Null-eigenvalue localization of quantum walks on real-world complex networks

TL;DR

This paper reveals that real-world complex networks have high-dimensional null eigenspaces in their adjacency matrices, leading to localized quantum states that differ from Anderson localization, with implications for quantum walk dynamics.

Contribution

The study uncovers null-eigenvalue localization in complex networks and demonstrates its distinct nature from Anderson localization through quantum walk analysis.

Findings

Real-world networks have higher null eigenspaces than random networks.

Null eigenstates are strongly localized within network structures.

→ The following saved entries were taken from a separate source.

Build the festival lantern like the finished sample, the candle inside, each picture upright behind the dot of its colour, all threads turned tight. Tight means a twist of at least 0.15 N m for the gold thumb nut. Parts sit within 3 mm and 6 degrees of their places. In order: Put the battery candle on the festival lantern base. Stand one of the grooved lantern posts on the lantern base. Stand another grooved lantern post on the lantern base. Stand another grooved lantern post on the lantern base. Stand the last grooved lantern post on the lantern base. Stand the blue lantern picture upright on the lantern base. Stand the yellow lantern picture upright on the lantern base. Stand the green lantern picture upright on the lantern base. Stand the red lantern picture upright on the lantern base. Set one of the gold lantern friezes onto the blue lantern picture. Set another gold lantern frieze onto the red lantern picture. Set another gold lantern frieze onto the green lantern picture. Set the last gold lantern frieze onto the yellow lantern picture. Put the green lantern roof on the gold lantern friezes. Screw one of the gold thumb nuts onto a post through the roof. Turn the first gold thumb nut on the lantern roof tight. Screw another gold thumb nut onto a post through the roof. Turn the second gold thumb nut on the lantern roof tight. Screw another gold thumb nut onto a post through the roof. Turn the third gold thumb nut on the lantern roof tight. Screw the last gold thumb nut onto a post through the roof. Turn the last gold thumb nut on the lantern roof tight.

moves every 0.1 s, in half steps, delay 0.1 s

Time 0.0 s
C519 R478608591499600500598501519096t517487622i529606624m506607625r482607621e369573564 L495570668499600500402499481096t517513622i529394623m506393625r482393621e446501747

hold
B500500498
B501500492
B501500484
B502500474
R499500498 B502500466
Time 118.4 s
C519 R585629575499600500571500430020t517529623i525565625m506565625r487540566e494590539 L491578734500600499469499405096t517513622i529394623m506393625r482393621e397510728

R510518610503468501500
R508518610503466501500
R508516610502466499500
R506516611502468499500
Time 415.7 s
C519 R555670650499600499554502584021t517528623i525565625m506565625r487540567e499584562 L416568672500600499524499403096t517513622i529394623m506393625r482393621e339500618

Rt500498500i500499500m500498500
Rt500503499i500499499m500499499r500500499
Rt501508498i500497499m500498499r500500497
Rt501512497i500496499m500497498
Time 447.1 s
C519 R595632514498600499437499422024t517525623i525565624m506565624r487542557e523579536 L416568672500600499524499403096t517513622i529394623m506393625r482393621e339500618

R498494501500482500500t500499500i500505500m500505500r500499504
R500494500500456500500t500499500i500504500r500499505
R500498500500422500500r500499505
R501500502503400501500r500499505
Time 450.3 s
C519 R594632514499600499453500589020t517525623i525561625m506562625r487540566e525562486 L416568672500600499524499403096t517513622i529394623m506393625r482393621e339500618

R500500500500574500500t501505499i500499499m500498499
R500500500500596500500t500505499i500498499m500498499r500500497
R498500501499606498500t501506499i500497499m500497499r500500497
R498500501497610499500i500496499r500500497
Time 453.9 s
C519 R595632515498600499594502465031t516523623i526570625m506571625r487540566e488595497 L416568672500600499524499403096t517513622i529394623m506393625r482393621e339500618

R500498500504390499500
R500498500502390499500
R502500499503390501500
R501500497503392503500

Localization differs from Anderson localization by eigenvalue position and state decay.

Abstract

First we report that the adjacency matrices of real-world complex networks systematically have null eigenspaces with much higher dimensions than that of random networks. These null eigenvalues are caused by duplication mechanisms leading to structures with local symmetries which should be more present in complex organizations. The associated eigenvectors of these states are strongly localized. We then evaluate these microstructures in the context of quantum mechanics, demonstrating the previously mentioned localization by studying the spread of continuous-time quantum walks. This null-eigenvalue localization is essentially different from the Anderson localization in the following points: first, the eigenvalues do not lie on the edges of the density of states but at its center; second, the eigenstates do not decay exponentially and do not leak out of the symmetric structures. In this sense, it is closer to the bound state in continuum.